Смысл произнесённого до Вали дошёл не сразу, а как стало понятно, она замотала головой и тоненько завыла, прикрыв рот крепко сжатым кулачком.
-Ты это... Реветь не вздумай. А если решила истерику закатить, так милости прошу, но без меня. Не выношу я этого. Не выношу совершенно, - заявил Вадим, решительно отбросив в сторону одеяло и опуская ноги на пол.
- Как же так?! Почему?! - жалобно проскулила Валя, хлюпая носом и умываясь слезами.
Объяснять по мнению Вадима было нечего. Имелся некий вполне понятный интерес, теперь интереса нет. Ушёл, испарился, сбежал сверкая пятками. Всё. О чем говорить?! Чего мусолить? Фенита ля комедия.
Несколько недель после ухода любимого Валечка словно бы не жила - существовала. Мир утратил краски, еда лишилась вкуса и запахов. Дни тянулись вяло, скучно, уныло и все же сменяли друг друга один за другим.
Время вылечило, зализало сердечную рану, Валя вновь ожила, ощутила что снова хочет любви, что готова.
Хорошенько поразмыслив, Валентина собрала нехитрые пожитки и подалась в Москву за новым счастьем, за удачей.

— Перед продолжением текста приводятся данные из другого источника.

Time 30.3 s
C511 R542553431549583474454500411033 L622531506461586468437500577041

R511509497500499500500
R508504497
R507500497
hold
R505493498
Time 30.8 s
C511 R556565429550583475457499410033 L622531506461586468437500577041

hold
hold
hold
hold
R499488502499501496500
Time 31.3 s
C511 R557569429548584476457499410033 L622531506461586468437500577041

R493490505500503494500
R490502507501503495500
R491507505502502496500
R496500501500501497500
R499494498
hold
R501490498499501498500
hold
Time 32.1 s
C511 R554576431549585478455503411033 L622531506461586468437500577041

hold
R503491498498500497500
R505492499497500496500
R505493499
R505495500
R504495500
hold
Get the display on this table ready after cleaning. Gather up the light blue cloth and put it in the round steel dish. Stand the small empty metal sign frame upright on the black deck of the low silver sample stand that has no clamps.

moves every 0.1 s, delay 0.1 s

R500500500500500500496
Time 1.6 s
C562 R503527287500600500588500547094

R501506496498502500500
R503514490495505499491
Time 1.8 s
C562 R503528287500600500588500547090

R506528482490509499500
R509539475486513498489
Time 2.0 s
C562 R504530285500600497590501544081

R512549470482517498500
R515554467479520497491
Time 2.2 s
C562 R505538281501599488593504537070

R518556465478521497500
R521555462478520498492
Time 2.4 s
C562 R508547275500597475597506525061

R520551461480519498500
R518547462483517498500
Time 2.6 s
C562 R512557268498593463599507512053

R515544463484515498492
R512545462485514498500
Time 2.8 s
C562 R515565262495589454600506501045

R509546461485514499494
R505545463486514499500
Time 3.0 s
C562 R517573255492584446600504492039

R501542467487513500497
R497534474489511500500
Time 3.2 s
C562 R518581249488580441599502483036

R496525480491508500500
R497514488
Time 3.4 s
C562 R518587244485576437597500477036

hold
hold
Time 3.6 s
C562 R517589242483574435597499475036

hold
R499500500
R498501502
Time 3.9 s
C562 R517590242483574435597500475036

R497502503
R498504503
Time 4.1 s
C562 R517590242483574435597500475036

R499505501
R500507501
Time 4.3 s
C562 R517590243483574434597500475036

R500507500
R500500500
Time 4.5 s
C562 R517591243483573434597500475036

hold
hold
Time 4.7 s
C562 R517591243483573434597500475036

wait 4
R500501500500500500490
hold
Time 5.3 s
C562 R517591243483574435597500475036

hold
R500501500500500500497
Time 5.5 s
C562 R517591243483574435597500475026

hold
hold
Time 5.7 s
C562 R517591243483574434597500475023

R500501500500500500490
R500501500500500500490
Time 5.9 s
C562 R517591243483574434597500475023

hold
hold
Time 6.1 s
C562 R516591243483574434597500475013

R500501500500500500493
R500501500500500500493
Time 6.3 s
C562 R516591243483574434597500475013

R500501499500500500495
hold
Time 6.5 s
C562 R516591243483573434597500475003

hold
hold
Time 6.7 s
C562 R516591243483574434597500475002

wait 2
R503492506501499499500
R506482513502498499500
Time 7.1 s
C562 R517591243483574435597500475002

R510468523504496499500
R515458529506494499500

Кто знает, быть может прилетит к ней синяя птица, постучится однажды в окно золотым своим тонким клювом?
И птица-таки навестила, в окно постучала, да только вот оперение у неё синим не было, а цвет имело скорее сизый, с голубоватым отливом.
Разницу Валя не сразу заметила, а лишь когда Владислава встретила, полюбила его глубокой, зрелой любовью и детей захотела.